Some AMReX applications write additional variables outside Cell (for example rho2d, u2d, v2d). There are two ways to include these when opening datasets:

  1. Load selected auxiliary groups by name.
  2. Load all auxiliary groups discovered in the AMReX Header.
import os
import xarray as xr

# Option 1: load base level plus selected 2D auxiliary groups
plt_root = "simulation_output/"
aux_groups = ['rho2d', 'u2d', 'v2d']
ds0 = xr.open_dataset(
    os.path.join(plt_root),
    engine='amrex',
    level=0,
    pattern='plt*',
    auxiliary_multifabs=aux_groups,
)

# Option 2: include all auxiliary groups discovered in Header
ds_all = xr.open_dataset(
    "simulation_output/",
    engine="amrex",
    level=0,
    pattern="plt_*",
    include_auxiliary_multifabs=True,
)

xamrex utility functions

1. Unified xarray Backend

The amrex engine automatically detects input type and handles appropriately:

# Single plotfile directory
ds = xr.open_dataset("plt_00000", engine='amrex', level=0)

# List of plotfile directories (time series)
ds = xr.open_dataset(["plt_00000", "plt_01000"], engine='amrex', level=0)

# Directory containing plotfiles (auto-discovery)
ds = xr.open_dataset("simulation_data/", engine='amrex', level=0, pattern="plt_*")

# Custom patterns
ds = xr.open_dataset("data/", engine='amrex', level=1, pattern="sim_run_*")

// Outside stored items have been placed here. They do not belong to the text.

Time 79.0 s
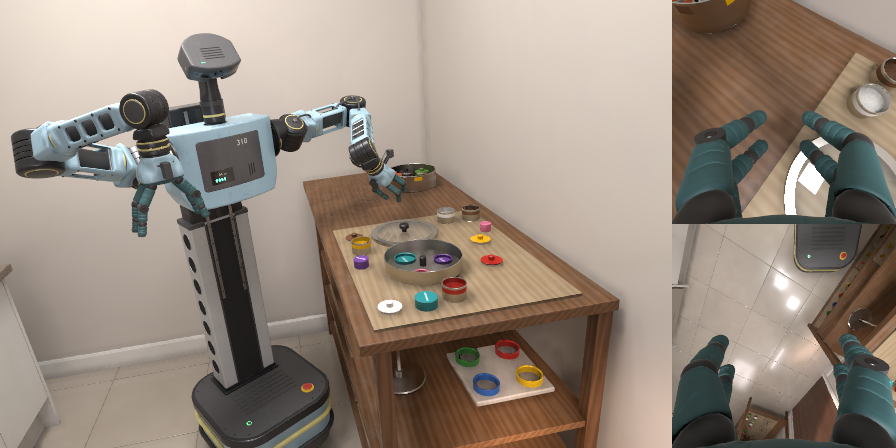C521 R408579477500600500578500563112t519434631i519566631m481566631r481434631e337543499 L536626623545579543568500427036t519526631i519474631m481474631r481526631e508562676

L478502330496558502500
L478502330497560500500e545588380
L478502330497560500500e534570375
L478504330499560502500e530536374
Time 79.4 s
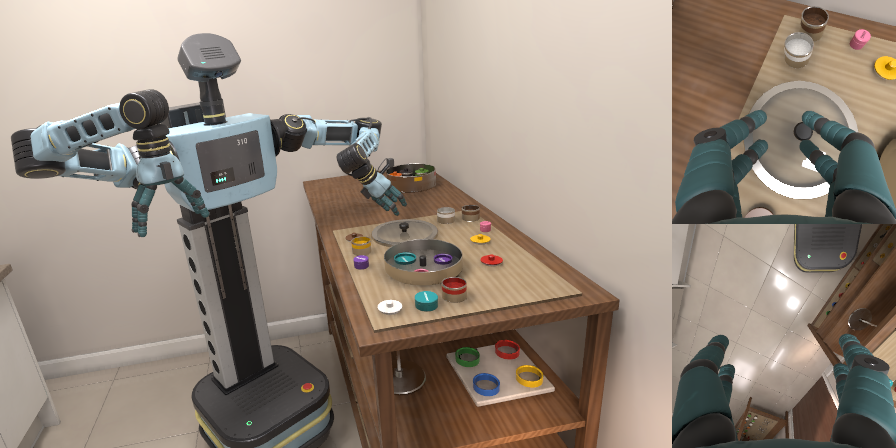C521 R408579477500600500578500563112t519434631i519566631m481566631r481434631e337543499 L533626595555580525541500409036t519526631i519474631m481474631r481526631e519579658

2. Multi-Time Utility Functions

import xamrex

# Primary time series loading function
ds = xamrex.open_amrex_time_series(plotfiles, level=0)

# Find plotfiles in directory  
files = xamrex.find_amrex_time_series("data/", pattern="plt_*")

# Create time series from directory
ds = xamrex.create_time_series_from_directory("data/", pattern="plt_*", level=0)

# Validate file compatibility before loading
validation = xamrex.validate_time_series_compatibility(plotfiles)
print(f"Compatible: {validation['compatible']}")

3. Time Series Analysis

# Extract time slices
early = xamrex.extract_time_slice(ds, time_range=(0, 1000))
middle = xamrex.extract_time_slice(ds, time_indices=slice(5, 10))

# Compute time statistics
stats = xamrex.compute_time_statistics(
    ds, 
    variables=['temp', 'salt'],
    statistics=['mean', 'std', 'min', 'max']
)
print(f"Statistics: {list(stats.data_vars)}")

4. Single-Level Utilities (Legacy Support)

# Multi-level access utilities
levels = xamrex.open_amrex_levels("plt_00000", levels=[0, 1, 2])
summary = xamrex.create_level_summary("plt_00000")

# Level information
max_level = xamrex.get_max_level("plt_00000") 
available = xamrex.get_available_levels_from_file("plt_00000")

# Load specific levels
ds_level0 = xamrex.load_base_level("plt_00000")
ds_level1 = xamrex.load_level("plt_00000", level=1)

Advanced Usage

Custom Time Dimension

# Use custom time dimension name
ds = xr.open_dataset(
    plotfiles, 
    engine='amrex', 
    level=0,
    time_dimension_name='time'  # Instead of default 'ocean_time'
)

Custom Spatial Dimensions

# Rename spatial coordinates
ds = xr.open_dataset(
    plotfiles, 
    engine='amrex', 
    level=0,
    dimension_names={'x': 'longitude', 'y': 'latitude', 'z': 'depth'}
)

Memory Management

# Drop variables to save memory
ds = xr.open_dataset(
    plotfiles, 
    engine='amrex', 
    level=0,
    drop_variables=['salt', 'other_field']
)

# Work with large time series efficiently
large_ds = xamrex.open_amrex_time_series("large_simulation/plt_*", level=0)
subset = large_ds.isel(ocean_time=slice(0, 10))  # Lazy slicing
computed = subset.compute()  # Load only subset into memory

Multi-Level AMR Support

Automatic Level Detection

The backend automatically:

  • Finds the first file with the requested level as a spatial template
  • Uses that template for coordinate structure
  • Fills missing levels with NaN values for time steps that don't have that level
# Example: Mixed-level time series
# plt_00000: max_level = 0 (base only)
# plt_01000: max_level = 1 (has refinement)  
# plt_02000: max_level = 1 (has refinement)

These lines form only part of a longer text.